Thursday, July 20, 2017

Sabine Frühstück's "Playing War"

Sabine Frühstück is Professor of Modern Japanese Cultural Studies at the University of California, Santa Barbara. Her publications include Colonizing Sex: Sexology and Social Control in Modern Japan and Uneasy Warriors: Gender, Memory, and Popular Culture in the Japanese Army.

Frühstück applied the “Page 99 Test” to her new book, Playing War: Children and the Paradoxes of Modern Militarism in Japan, and reported the following:
Page 99 describes why contemporary Japanese critics hardly participate in the debate about militaristic and other violent video games and their impact on children’s cognition and behavior. Very briefly: it’s about the extremely low violent crime rate in Japan and about the low profile of its military forces. In the book at large, I interrogate how essentialist notions of childhood and militarism in Japan and, to some degree beyond, have been productively intertwined, how assumptions about childhood and war have converged, and how children and childhood have worked as symbolic constructions and powerful rhetorical tools—particularly in the decades between the nation- and empire-building efforts of the late nineteenth century and the uneven manifestations of globalization at the beginning of the twenty-first. The modern figure of the child has emerged from a set of contradictory assumptions about children: that children are innately attracted to war, and that they are exceptionally vulnerable to its violence.
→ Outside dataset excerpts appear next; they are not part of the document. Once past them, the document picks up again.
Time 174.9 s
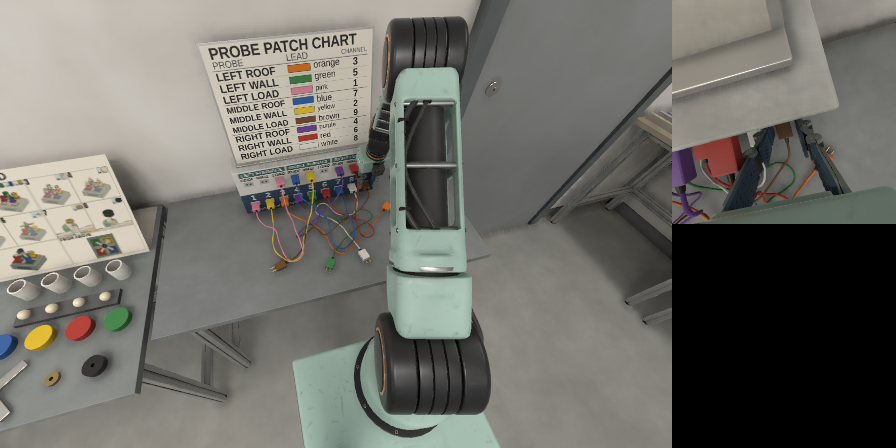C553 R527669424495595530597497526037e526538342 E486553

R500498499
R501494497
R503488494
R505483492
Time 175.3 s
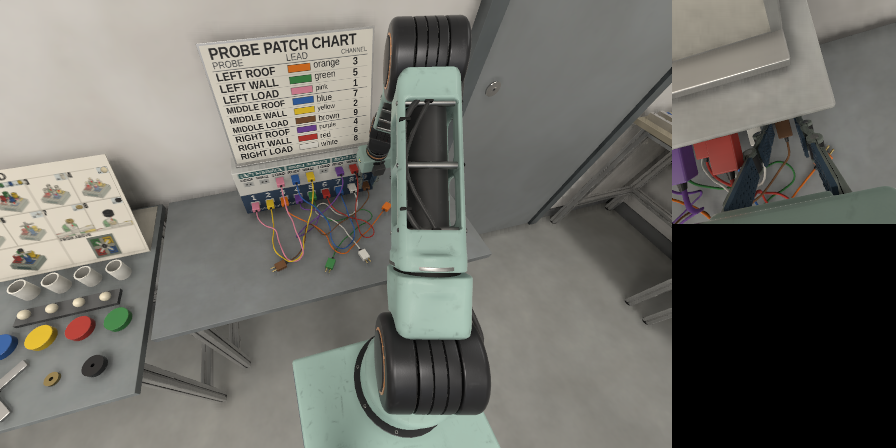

This concept of childhood has thus served as a trope of both innocence and immaturity and wildness and uncontrollability. Within this fused view, children have been variably thought of as being simultaneously in need of rescue, protection, guidance, control, and suppression. At one time, children’s bodies were close to the ground, playfully pursuing territorial advances, almost physically one with the soil. They were envisioned as ever-ready soldiers, constantly signaling that war is natural, inherently human, and indefinitely inevitable. At another time, children were seen as all innocence and as equipped with a pronounced moral authority that relies on that very innocence. As carriers of human emotions, children appeared as proof of the authenticity and naturalness of these emotions—and, finally, epitomized by their very (demographically speaking) disappearance, they functioned as signifier and representation of national decline. The book covers the time between Japan’s first modern wars of the late nineteenth century to our current moment. More than 40 images are incorporated in the analysis.